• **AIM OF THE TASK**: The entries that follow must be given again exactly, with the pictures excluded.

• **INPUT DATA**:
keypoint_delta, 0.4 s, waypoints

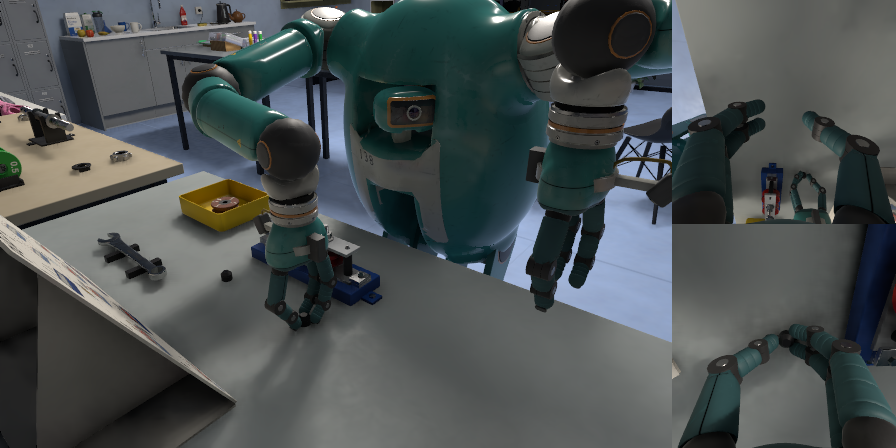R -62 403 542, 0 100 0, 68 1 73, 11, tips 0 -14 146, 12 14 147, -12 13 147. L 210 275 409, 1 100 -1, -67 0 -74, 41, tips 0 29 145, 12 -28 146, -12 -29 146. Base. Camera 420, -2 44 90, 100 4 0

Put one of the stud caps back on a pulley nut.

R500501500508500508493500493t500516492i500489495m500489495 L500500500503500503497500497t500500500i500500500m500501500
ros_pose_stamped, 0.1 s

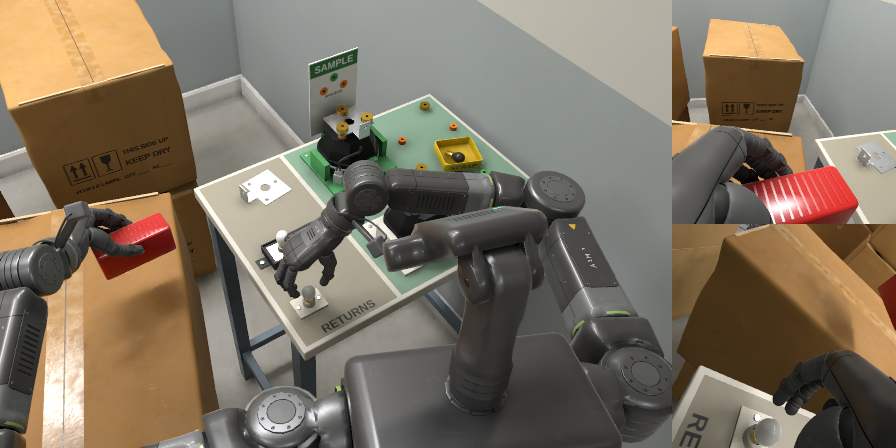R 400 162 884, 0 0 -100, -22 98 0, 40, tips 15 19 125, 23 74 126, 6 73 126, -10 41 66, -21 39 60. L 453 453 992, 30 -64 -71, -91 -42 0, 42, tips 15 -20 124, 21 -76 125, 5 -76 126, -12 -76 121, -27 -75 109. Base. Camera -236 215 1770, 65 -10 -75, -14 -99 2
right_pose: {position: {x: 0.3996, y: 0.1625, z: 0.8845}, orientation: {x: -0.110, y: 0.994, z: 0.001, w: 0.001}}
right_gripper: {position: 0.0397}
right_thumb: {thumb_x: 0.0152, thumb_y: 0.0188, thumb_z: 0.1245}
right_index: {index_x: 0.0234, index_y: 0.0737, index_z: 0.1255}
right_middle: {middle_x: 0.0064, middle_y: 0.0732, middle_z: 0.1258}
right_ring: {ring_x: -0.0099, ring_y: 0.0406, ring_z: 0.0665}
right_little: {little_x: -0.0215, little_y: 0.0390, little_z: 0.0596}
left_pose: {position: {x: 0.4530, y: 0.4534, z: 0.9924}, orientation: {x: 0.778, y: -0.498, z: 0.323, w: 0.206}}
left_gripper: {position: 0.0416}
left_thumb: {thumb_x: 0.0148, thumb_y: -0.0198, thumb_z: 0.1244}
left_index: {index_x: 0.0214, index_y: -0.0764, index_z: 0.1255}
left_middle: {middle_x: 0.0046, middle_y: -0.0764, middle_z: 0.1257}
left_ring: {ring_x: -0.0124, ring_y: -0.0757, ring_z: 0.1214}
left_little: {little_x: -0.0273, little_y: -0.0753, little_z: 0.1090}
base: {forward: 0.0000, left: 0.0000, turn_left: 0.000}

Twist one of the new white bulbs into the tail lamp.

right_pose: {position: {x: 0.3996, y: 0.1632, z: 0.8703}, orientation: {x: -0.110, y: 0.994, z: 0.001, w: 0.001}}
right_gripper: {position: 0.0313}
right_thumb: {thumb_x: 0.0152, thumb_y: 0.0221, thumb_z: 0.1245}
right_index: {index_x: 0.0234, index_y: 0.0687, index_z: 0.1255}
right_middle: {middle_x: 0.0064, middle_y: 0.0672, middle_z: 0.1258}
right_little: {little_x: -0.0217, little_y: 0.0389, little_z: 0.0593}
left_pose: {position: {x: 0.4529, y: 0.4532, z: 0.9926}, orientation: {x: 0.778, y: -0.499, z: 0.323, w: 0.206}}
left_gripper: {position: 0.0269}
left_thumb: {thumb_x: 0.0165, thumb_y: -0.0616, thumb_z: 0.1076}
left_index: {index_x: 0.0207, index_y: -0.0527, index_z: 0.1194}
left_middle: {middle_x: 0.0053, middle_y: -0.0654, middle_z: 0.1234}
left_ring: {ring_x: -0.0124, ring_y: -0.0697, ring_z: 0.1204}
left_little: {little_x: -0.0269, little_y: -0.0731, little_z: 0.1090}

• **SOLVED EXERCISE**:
keypoint_delta, 0.4 s, waypoints

R -62 403 542, 0 100 0, 68 1 73, 11, tips 0 -14 146, 12 14 147, -12 13 147. L 210 275 409, 1 100 -1, -67 0 -74, 41, tips 0 29 145, 12 -28 146, -12 -29 146. Base. Camera 420, -2 44 90, 100 4 0

Put one of the stud caps back on a pulley nut.

R500501500508500508493500493t500516492i500489495m500489495 L500500500503500503497500497t500500500i500500500m500501500
ros_pose_stamped, 0.1 s

R 400 162 884, 0 0 -100, -22 98 0, 40, tips 15 19 125, 23 74 126, 6 73 126, -10 41 66, -21 39 60. L 453 453 992, 30 -64 -71, -91 -42 0, 42, tips 15 -20 124, 21 -76 125, 5 -76 126, -12 -76 121, -27 -75 109. Base. Camera -236 215 1770, 65 -10 -75, -14 -99 2
right_pose: {position: {x: 0.3996, y: 0.1625, z: 0.8845}, orientation: {x: -0.110, y: 0.994, z: 0.001, w: 0.001}}
right_gripper: {position: 0.0397}
right_thumb: {thumb_x: 0.0152, thumb_y: 0.0188, thumb_z: 0.1245}
right_index: {index_x: 0.0234, index_y: 0.0737, index_z: 0.1255}
right_middle: {middle_x: 0.0064, middle_y: 0.0732, middle_z: 0.1258}
right_ring: {ring_x: -0.0099, ring_y: 0.0406, ring_z: 0.0665}
right_little: {little_x: -0.0215, little_y: 0.0390, little_z: 0.0596}
left_pose: {position: {x: 0.4530, y: 0.4534, z: 0.9924}, orientation: {x: 0.778, y: -0.498, z: 0.323, w: 0.206}}
left_gripper: {position: 0.0416}
left_thumb: {thumb_x: 0.0148, thumb_y: -0.0198, thumb_z: 0.1244}
left_index: {index_x: 0.0214, index_y: -0.0764, index_z: 0.1255}
left_middle: {middle_x: 0.0046, middle_y: -0.0764, middle_z: 0.1257}
left_ring: {ring_x: -0.0124, ring_y: -0.0757, ring_z: 0.1214}
left_little: {little_x: -0.0273, little_y: -0.0753, little_z: 0.1090}
base: {forward: 0.0000, left: 0.0000, turn_left: 0.000}

Twist one of the new white bulbs into the tail lamp.

right_pose: {position: {x: 0.3996, y: 0.1632, z: 0.8703}, orientation: {x: -0.110, y: 0.994, z: 0.001, w: 0.001}}
right_gripper: {position: 0.0313}
right_thumb: {thumb_x: 0.0152, thumb_y: 0.0221, thumb_z: 0.1245}
right_index: {index_x: 0.0234, index_y: 0.0687, index_z: 0.1255}
right_middle: {middle_x: 0.0064, middle_y: 0.0672, middle_z: 0.1258}
right_little: {little_x: -0.0217, little_y: 0.0389, little_z: 0.0593}
left_pose: {position: {x: 0.4529, y: 0.4532, z: 0.9926}, orientation: {x: 0.778, y: -0.499, z: 0.323, w: 0.206}}
left_gripper: {position: 0.0269}
left_thumb: {thumb_x: 0.0165, thumb_y: -0.0616, thumb_z: 0.1076}
left_index: {index_x: 0.0207, index_y: -0.0527, index_z: 0.1194}
left_middle: {middle_x: 0.0053, middle_y: -0.0654, middle_z: 0.1234}
left_ring: {ring_x: -0.0124, ring_y: -0.0697, ring_z: 0.1204}
left_little: {little_x: -0.0269, little_y: -0.0731, little_z: 0.1090}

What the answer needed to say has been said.